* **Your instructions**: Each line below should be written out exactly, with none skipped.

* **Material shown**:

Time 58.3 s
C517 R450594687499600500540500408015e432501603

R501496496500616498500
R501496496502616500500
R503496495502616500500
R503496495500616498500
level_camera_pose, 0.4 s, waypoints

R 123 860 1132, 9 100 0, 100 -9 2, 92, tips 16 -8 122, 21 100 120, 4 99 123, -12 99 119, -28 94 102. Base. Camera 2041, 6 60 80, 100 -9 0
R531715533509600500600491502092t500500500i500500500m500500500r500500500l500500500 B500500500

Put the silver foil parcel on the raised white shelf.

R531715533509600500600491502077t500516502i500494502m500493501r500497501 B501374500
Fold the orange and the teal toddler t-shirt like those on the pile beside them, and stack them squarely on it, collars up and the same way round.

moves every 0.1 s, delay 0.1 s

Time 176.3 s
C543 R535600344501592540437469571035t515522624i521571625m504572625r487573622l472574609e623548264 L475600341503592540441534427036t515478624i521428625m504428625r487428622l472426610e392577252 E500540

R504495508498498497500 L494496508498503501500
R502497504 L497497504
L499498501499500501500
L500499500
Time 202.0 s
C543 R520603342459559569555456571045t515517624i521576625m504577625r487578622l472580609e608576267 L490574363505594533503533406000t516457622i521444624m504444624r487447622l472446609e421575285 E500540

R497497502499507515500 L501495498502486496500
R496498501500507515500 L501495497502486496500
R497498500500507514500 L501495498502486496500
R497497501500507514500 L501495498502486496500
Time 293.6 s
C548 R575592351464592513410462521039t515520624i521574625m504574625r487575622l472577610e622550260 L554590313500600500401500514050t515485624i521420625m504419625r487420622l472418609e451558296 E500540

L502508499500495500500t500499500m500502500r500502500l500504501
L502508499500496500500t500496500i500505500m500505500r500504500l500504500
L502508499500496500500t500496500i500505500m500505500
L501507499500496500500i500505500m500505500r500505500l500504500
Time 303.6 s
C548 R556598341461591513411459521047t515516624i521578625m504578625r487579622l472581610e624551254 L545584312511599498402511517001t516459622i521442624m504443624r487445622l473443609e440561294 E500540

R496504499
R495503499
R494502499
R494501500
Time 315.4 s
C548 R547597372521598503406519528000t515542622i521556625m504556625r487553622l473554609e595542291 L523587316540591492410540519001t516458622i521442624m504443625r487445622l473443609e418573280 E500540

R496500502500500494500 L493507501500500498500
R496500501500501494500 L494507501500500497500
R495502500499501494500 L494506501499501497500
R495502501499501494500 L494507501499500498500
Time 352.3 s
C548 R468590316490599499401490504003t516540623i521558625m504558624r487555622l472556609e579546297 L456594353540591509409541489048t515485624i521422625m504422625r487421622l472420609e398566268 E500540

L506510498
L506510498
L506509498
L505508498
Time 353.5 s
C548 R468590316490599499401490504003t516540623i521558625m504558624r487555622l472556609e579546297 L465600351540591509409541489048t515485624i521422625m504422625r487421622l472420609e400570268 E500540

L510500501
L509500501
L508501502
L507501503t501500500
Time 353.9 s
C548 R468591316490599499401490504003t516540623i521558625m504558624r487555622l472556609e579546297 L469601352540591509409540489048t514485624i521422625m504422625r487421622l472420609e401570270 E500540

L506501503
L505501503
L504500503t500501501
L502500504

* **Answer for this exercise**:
Time 58.3 s
C517 R450594687499600500540500408015e432501603

R501496496500616498500
R501496496502616500500
R503496495502616500500
R503496495500616498500
level_camera_pose, 0.4 s, waypoints

R 123 860 1132, 9 100 0, 100 -9 2, 92, tips 16 -8 122, 21 100 120, 4 99 123, -12 99 119, -28 94 102. Base. Camera 2041, 6 60 80, 100 -9 0
R531715533509600500600491502092t500500500i500500500m500500500r500500500l500500500 B500500500

Put the silver foil parcel on the raised white shelf.

R531715533509600500600491502077t500516502i500494502m500493501r500497501 B501374500
Fold the orange and the teal toddler t-shirt like those on the pile beside them, and stack them squarely on it, collars up and the same way round.

moves every 0.1 s, delay 0.1 s

Time 176.3 s
C543 R535600344501592540437469571035t515522624i521571625m504572625r487573622l472574609e623548264 L475600341503592540441534427036t515478624i521428625m504428625r487428622l472426610e392577252 E500540

R504495508498498497500 L494496508498503501500
R502497504 L497497504
L499498501499500501500
L500499500
Time 202.0 s
C543 R520603342459559569555456571045t515517624i521576625m504577625r487578622l472580609e608576267 L490574363505594533503533406000t516457622i521444624m504444624r487447622l472446609e421575285 E500540

R497497502499507515500 L501495498502486496500
R496498501500507515500 L501495497502486496500
R497498500500507514500 L501495498502486496500
R497497501500507514500 L501495498502486496500
Time 293.6 s
C548 R575592351464592513410462521039t515520624i521574625m504574625r487575622l472577610e622550260 L554590313500600500401500514050t515485624i521420625m504419625r487420622l472418609e451558296 E500540

L502508499500495500500t500499500m500502500r500502500l500504501
L502508499500496500500t500496500i500505500m500505500r500504500l500504500
L502508499500496500500t500496500i500505500m500505500
L501507499500496500500i500505500m500505500r500505500l500504500
Time 303.6 s
C548 R556598341461591513411459521047t515516624i521578625m504578625r487579622l472581610e624551254 L545584312511599498402511517001t516459622i521442624m504443624r487445622l473443609e440561294 E500540

R496504499
R495503499
R494502499
R494501500
Time 315.4 s
C548 R547597372521598503406519528000t515542622i521556625m504556625r487553622l473554609e595542291 L523587316540591492410540519001t516458622i521442624m504443625r487445622l473443609e418573280 E500540

R496500502500500494500 L493507501500500498500
R496500501500501494500 L494507501500500497500
R495502500499501494500 L494506501499501497500
R495502501499501494500 L494507501499500498500
Time 352.3 s
C548 R468590316490599499401490504003t516540623i521558625m504558624r487555622l472556609e579546297 L456594353540591509409541489048t515485624i521422625m504422625r487421622l472420609e398566268 E500540

L506510498
L506510498
L506509498
L505508498
Time 353.5 s
C548 R468590316490599499401490504003t516540623i521558625m504558624r487555622l472556609e579546297 L465600351540591509409541489048t515485624i521422625m504422625r487421622l472420609e400570268 E500540

L510500501
L509500501
L508501502
L507501503t501500500
Time 353.9 s
C548 R468591316490599499401490504003t516540623i521558625m504558624r487555622l472556609e579546297 L469601352540591509409540489048t514485624i521422625m504422625r487421622l472420609e401570270 E500540

L506501503
L505501503
L504500503t500501501
L502500504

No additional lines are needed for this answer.